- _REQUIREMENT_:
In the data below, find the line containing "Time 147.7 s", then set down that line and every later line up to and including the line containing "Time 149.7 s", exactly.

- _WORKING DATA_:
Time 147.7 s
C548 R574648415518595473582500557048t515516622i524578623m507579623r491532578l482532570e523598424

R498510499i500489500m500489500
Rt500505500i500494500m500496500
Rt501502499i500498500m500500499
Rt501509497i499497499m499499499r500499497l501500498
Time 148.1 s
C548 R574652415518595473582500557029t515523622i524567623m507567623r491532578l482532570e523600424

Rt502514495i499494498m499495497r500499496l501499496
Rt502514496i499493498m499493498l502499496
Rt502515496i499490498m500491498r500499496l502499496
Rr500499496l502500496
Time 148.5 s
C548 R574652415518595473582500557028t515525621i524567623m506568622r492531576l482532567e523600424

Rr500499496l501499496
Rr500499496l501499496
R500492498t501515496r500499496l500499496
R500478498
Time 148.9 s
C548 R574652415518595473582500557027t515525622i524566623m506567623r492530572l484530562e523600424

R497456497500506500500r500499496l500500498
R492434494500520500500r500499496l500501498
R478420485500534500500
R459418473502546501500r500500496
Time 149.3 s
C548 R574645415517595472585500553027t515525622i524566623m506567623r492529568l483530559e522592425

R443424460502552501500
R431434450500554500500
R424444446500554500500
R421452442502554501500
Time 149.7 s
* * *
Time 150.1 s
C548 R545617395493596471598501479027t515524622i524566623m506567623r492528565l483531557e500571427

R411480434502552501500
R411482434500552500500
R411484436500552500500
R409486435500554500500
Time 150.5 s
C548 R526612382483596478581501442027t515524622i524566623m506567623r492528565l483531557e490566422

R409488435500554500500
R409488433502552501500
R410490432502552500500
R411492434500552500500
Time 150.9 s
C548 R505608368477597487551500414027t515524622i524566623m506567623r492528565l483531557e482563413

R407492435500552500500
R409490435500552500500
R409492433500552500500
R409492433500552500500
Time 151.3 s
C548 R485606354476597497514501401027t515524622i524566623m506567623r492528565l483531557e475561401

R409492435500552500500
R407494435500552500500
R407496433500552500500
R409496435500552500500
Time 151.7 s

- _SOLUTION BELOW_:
Time 147.7 s
C548 R574648415518595473582500557048t515516622i524578623m507579623r491532578l482532570e523598424

R498510499i500489500m500489500
Rt500505500i500494500m500496500
Rt501502499i500498500m500500499
Rt501509497i499497499m499499499r500499497l501500498
Time 148.1 s
C548 R574652415518595473582500557029t515523622i524567623m507567623r491532578l482532570e523600424

Rt502514495i499494498m499495497r500499496l501499496
Rt502514496i499493498m499493498l502499496
Rt502515496i499490498m500491498r500499496l502499496
Rr500499496l502500496
Time 148.5 s
C548 R574652415518595473582500557028t515525621i524567623m506568622r492531576l482532567e523600424

Rr500499496l501499496
Rr500499496l501499496
R500492498t501515496r500499496l500499496
R500478498
Time 148.9 s
C548 R574652415518595473582500557027t515525622i524566623m506567623r492530572l484530562e523600424

R497456497500506500500r500499496l500500498
R492434494500520500500r500499496l500501498
R478420485500534500500
R459418473502546501500r500500496
Time 149.3 s
C548 R574645415517595472585500553027t515525622i524566623m506567623r492529568l483530559e522592425

R443424460502552501500
R431434450500554500500
R424444446500554500500
R421452442502554501500
Time 149.7 s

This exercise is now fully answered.